Изменить стиль страницы

— Сволочь, — сказал Яков. — Зачем ты это сделала? А — говорила… Убить надо тебя…

Женщина взглянула на него, бросила бумажку на пол и хрипло, с изумлением, протянула:

— Ка-акой негодяй…

Она опустилась в кресло, согнулась, схватив руками голову, а Яков, ударив её кулаком по плечу, крикнул:

— Пусти! Дай револьвер…

Не шевелясь, она всё так же изумлённо спросила:

— Так ты меня любишь?

— Ненавижу!

— Врёшь! Любишь теперь!

Она прыгнула на него так быстро, что Яков не успел оттолкнуть её, она обняла его за шею и, с яростной настойчивостью, обжигая кусающими поцелуями, горячо дыша в глаза, в рот ему, шептала:

— Врёшь, любишь, любишь. И я тоже — на! Ах ты, мягкий, Солёненький мой…

Солёненький — её любимое ласкательное словечко, она произносила его только в минуты исключительно сильного возбуждения, и оно всегда опьяняло Якова до какого-то сладостного и нежного зверства. Так случилось и в эту минуту; он мял, щипал, целовал её и бормотал, задыхаясь:

— Дрянь. Паскудница. Ведь знаешь…

Через час он сидел на кушетке, она лежала на коленях у него; покачивая её, он с удивлением думал:

«Как быстро всё прошло!..»

А она утомлённо говорила:

— Озлилась я, хотела бросить тебя. Ты всё хлопочешь о своих, хоронишь, а мне скучно. И я не знала: любишь ты меня? Теперь будешь крепче любить, ревновать будешь потому что. Когда есть ревность…

— Уехать бы отсюда, — устало сказал Яков.

— Да. В Париж. Я могу говорить по-французски.

Огня они не зажгли, в комнате было темно и душно, на улице кричали запасные солдаты, бабы, хотя было поздно, за полночь.

— Теперь за границу не уедешь, там — война, — вспомнил Яков. — Война, чёрт их возьми…

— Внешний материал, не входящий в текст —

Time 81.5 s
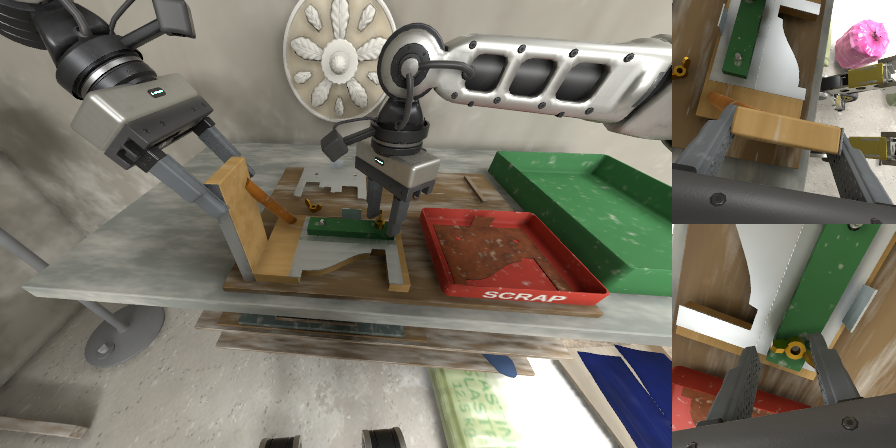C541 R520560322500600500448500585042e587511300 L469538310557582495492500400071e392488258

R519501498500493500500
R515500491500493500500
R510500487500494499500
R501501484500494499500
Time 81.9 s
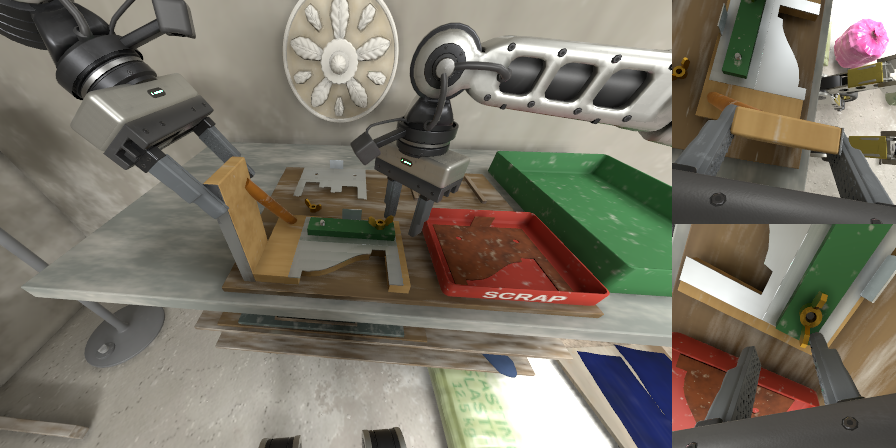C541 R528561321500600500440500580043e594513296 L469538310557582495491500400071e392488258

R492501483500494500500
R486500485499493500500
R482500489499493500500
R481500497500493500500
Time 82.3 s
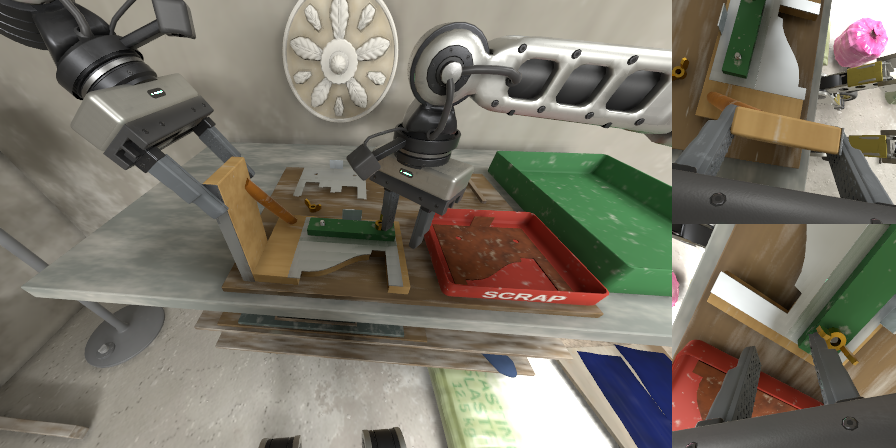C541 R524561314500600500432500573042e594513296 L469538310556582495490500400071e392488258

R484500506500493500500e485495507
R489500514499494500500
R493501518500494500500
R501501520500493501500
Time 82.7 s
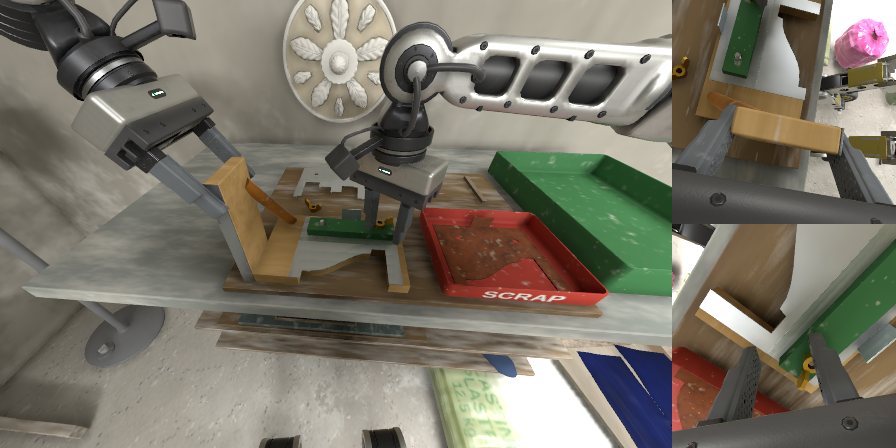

Женщина снова заговорила о своём:

— Без ревности только собаки любят. Ты посмотри: все драмы, романы — всё из ревности…

Яков усмехнулся, вздрогнув:

— Хорошо выстрелил револьвер, пуля могла в ногу мне попасть, а вот только на брюках дырочка.

Полина сунула в дырочку палец и вдруг, всхлипнув, сказала с тихой, но лютой злобой:

— Ах, жалко, что ты не успел выстрелить в него! В тугой бы, в резиновый живот ему!

— Молчи! — сказал Яков, сильно тряхнув её, но она продолжала, присвистывая сквозь зубы и всё так же люто:

— Подлец! Как обругал меня! Какие вы все… Ничего вы не понимаете в женщине!

И, вздёрнув распухшие губы, показывая крепко сжатые лисьи зубы, она дополнила:

— Ведь если женщина изменила, это вовсе не значит, что она уже не любит!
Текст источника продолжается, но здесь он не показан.